Na investigação dos EUA contra o Brasil, o governo americano cita a remoção de conteúdos políticos como fator relevante para possíveis sanções comerciais. A avaliação ocorre no âmbito da seção 301 e envolve medidas contra o Brasil.

Entre os pontos mencionados, o USTR aponta decisões judiciais que determinaram a retirada de posts políticos e a suspensão de perfis em plataformas norte-americanas. Segundo o órgão, houve ordens sigilosas que proibiram avisos aos donos das contas e passaram a prever multas e restrições a ativos, contas e sistemas de pagamento no Brasil.
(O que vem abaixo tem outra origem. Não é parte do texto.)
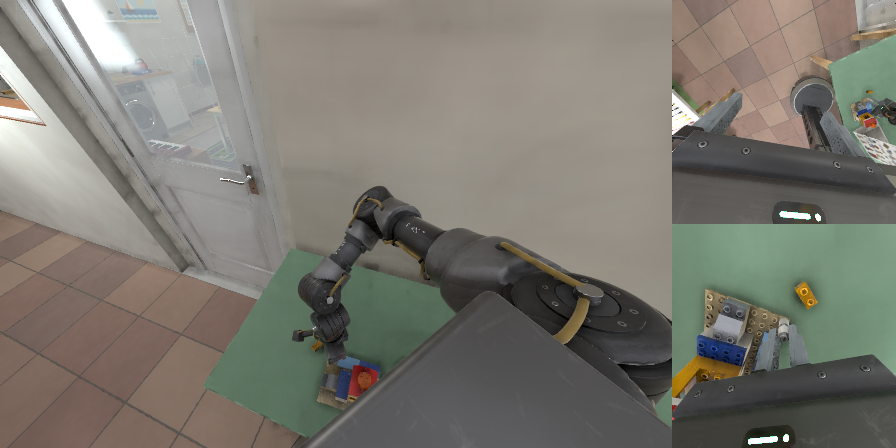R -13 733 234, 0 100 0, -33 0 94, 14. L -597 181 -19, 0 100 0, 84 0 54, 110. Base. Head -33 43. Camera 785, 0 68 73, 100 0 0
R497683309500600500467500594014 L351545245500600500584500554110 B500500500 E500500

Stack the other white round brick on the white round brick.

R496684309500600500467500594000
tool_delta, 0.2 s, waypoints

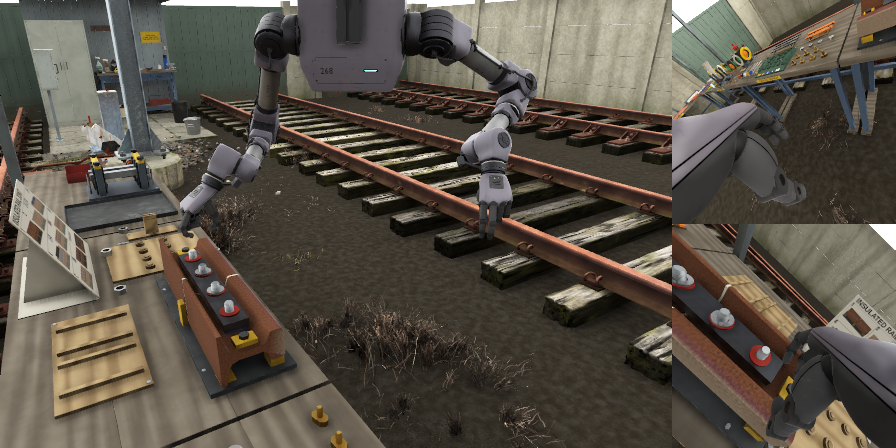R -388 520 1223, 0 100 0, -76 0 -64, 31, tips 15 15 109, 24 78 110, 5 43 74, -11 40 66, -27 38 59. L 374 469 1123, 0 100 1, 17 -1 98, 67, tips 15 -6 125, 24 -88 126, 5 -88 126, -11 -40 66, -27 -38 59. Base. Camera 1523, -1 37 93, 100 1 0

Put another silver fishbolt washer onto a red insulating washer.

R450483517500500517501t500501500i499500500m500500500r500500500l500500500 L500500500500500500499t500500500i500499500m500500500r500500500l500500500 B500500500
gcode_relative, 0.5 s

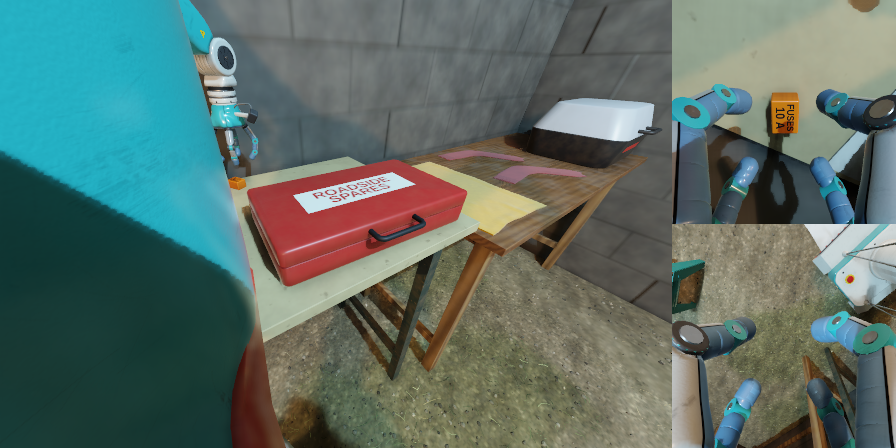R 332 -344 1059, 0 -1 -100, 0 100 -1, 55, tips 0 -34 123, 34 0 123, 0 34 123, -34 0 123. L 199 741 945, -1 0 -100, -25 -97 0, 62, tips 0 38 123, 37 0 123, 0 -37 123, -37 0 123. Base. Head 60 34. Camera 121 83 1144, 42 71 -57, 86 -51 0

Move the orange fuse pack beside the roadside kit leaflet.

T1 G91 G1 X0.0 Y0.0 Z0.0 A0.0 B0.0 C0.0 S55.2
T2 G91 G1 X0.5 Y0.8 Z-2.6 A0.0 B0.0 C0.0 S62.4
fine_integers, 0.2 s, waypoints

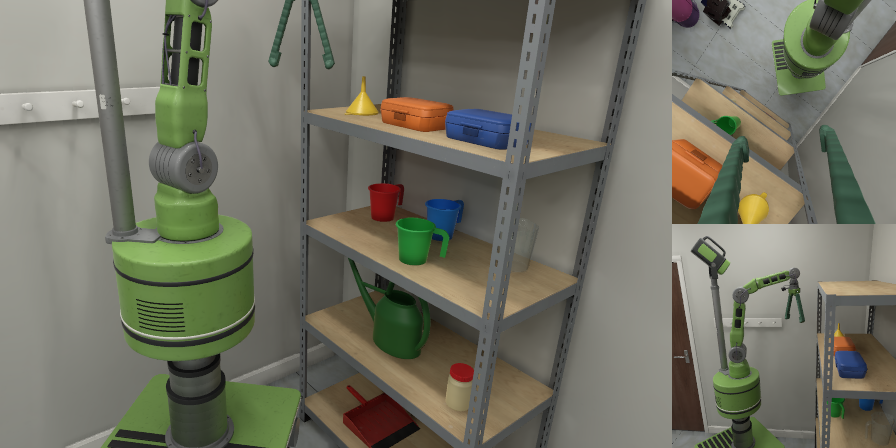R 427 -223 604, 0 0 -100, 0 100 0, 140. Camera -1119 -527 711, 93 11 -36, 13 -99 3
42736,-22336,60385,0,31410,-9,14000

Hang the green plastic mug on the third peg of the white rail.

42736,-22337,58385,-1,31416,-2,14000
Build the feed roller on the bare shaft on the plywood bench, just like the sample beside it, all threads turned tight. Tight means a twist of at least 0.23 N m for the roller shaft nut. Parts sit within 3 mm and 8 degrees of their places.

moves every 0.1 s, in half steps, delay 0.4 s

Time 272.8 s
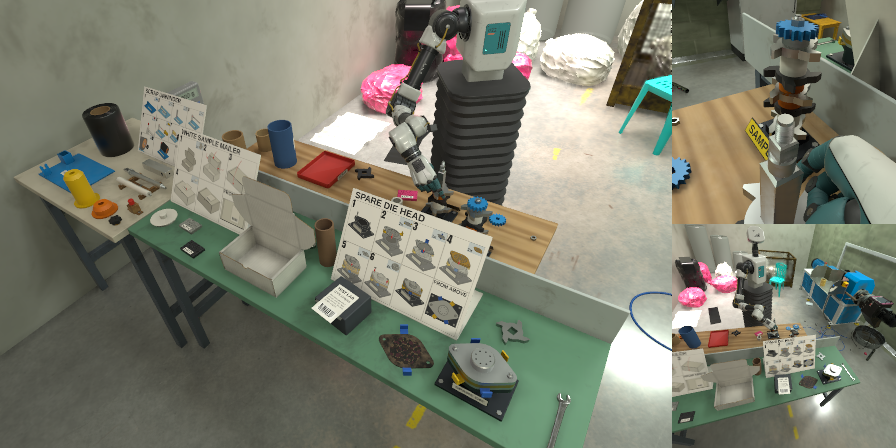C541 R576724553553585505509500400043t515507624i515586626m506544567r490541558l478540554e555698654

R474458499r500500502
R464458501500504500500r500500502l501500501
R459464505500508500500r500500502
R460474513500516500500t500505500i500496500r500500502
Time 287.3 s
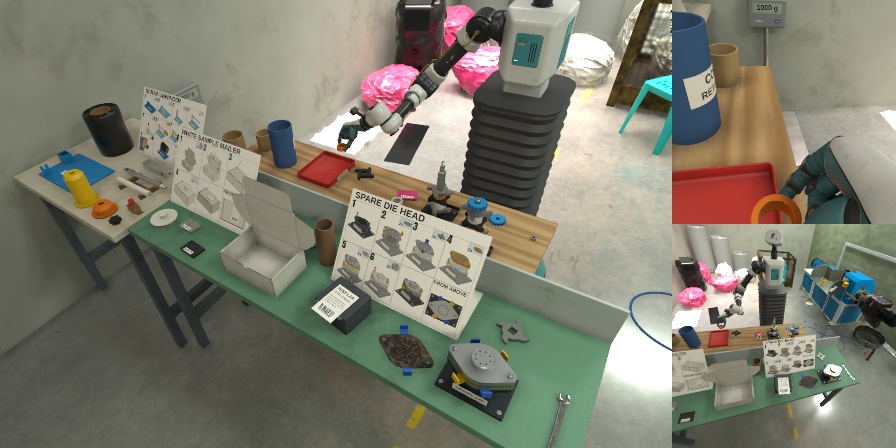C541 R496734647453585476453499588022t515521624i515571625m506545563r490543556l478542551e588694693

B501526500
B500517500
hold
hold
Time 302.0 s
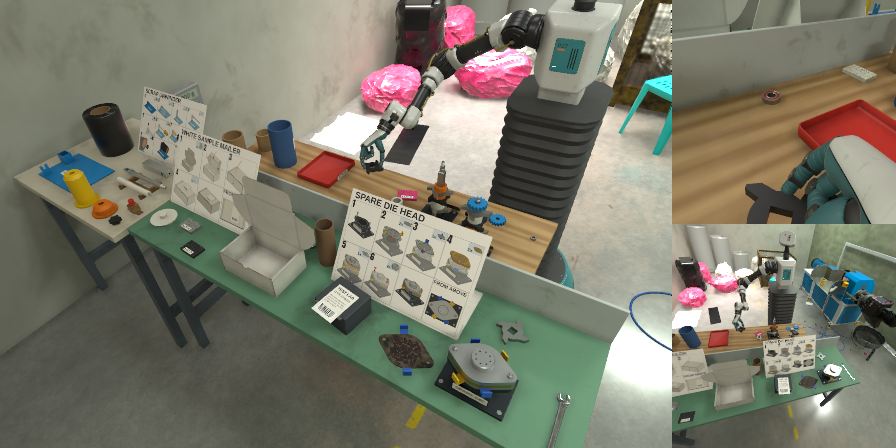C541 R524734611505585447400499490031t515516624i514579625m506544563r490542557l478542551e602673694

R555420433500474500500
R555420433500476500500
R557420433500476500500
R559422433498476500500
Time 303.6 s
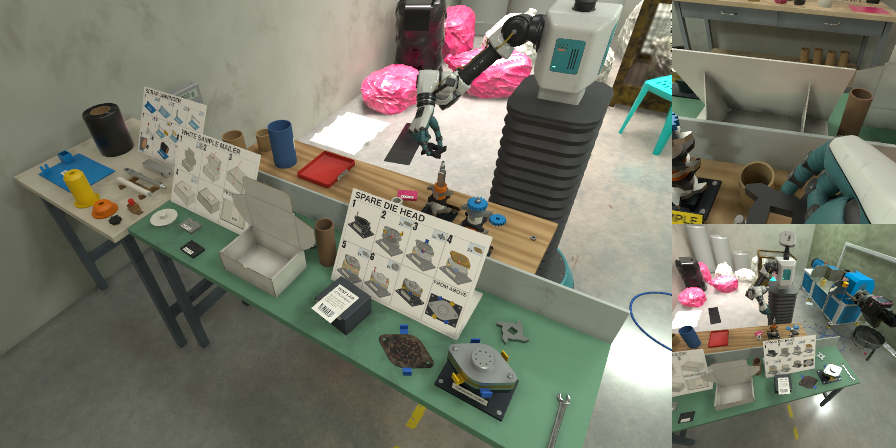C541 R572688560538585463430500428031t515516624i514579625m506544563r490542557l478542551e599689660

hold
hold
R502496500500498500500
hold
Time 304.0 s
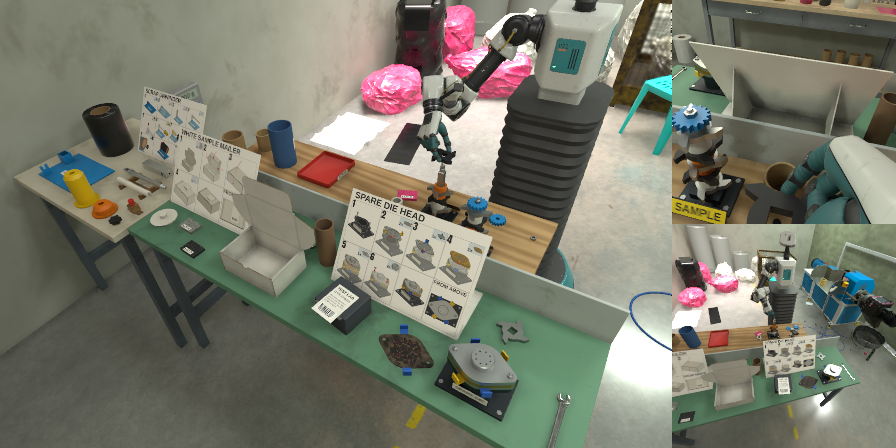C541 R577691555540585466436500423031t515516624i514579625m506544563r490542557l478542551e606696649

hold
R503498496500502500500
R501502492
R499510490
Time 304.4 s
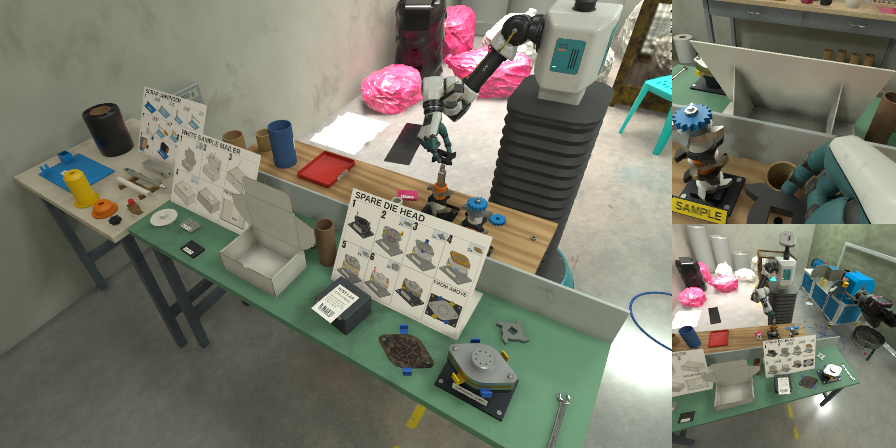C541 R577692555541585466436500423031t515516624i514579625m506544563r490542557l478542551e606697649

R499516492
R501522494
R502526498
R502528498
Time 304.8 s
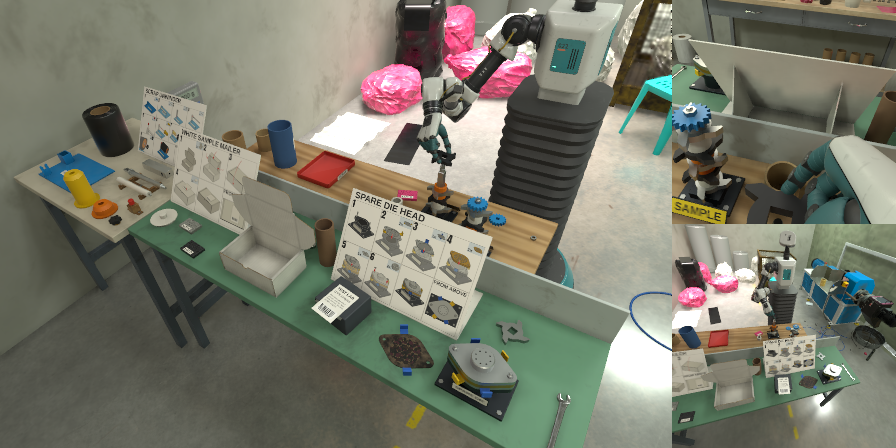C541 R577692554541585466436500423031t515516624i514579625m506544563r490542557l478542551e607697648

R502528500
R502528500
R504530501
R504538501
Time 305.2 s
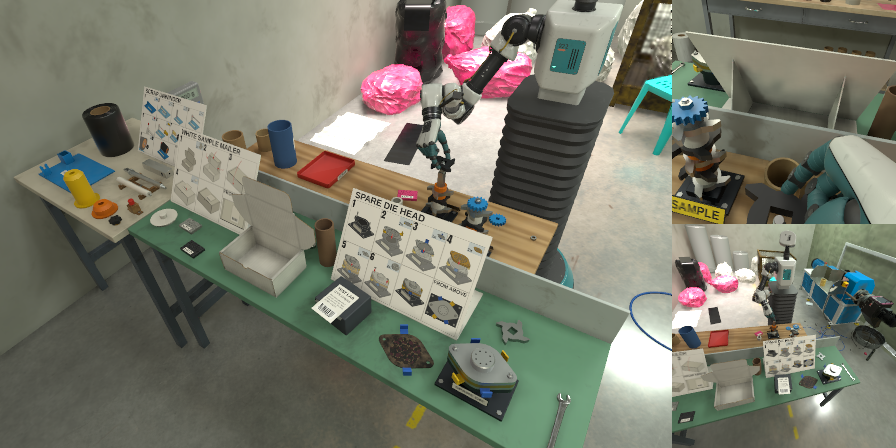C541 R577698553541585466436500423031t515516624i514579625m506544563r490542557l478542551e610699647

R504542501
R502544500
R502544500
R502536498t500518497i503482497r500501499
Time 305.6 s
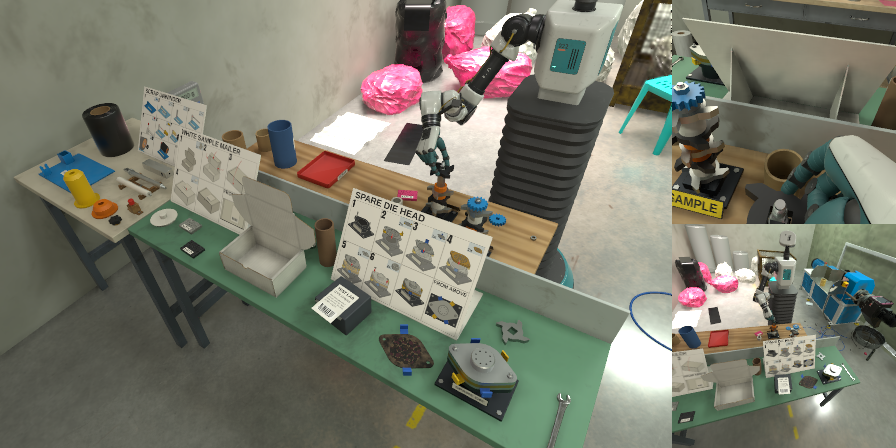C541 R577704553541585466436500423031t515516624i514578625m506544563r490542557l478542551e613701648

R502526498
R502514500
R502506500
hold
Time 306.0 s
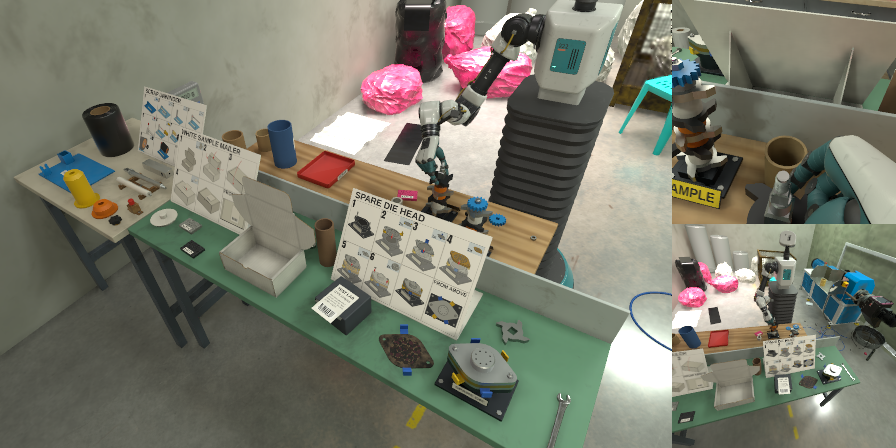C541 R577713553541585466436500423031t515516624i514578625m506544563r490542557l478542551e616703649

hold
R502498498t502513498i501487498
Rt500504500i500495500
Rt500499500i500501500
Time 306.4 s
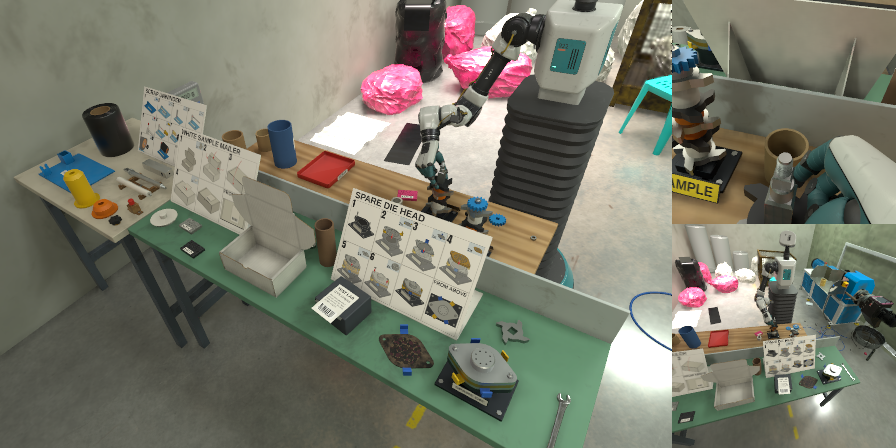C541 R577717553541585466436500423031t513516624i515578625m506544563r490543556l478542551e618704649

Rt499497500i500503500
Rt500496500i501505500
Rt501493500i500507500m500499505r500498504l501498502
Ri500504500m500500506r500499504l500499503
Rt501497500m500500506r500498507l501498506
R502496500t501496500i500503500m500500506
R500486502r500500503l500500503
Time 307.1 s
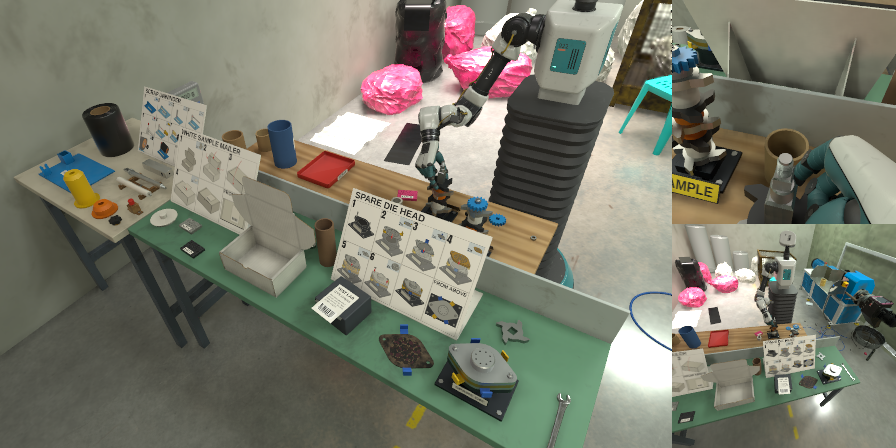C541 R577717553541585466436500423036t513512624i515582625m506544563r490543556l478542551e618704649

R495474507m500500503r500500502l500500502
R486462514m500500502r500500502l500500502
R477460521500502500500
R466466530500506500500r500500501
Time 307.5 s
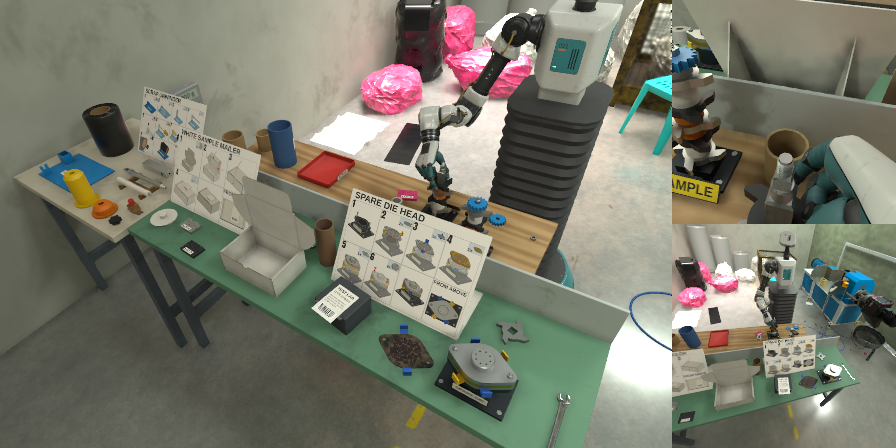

O ministro do STF Alexandre de Moraes é o principal nome associado a tais decisões. Em 2025, o ex-presidente Donald Trump publicamente criticou Moraes, em meio a críticas à moderação de conteúdos em redes sociais.

Outras práticas não consideradas razoáveis, segundo o governo dos EUA, envolvem o Pix, tarifas preferenciais, ações sobre patentes, pirataria, etanol e desmatamento ilegal. O USTR sustenta que a política tarifária brasileira de 2017 não ofereceu tratamento recíproco aos EUA.

O USTR conclui que há práticas do governo brasileiro que limitam o comércio com os EUA. Foi aberta uma consulta pública sobre possíveis medidas de retaliação e as negociações com Brasília seguem antes de 15 de julho de 2026.

Segundo o representante comercial Jamieson Greer, houve encontros com o presidente Lula e ministros, mas diferenças persistem. Greer afirma a continuidade do diálogo com o governo brasileiro até o prazo legal de 15 de julho.

Calendário de defesa no processo estabelece datas: pedidos de audiência devem ser enviados até 22 de junho; comentários por escrito vão até 1º de julho; a audiência final está marcada para 6 de julho.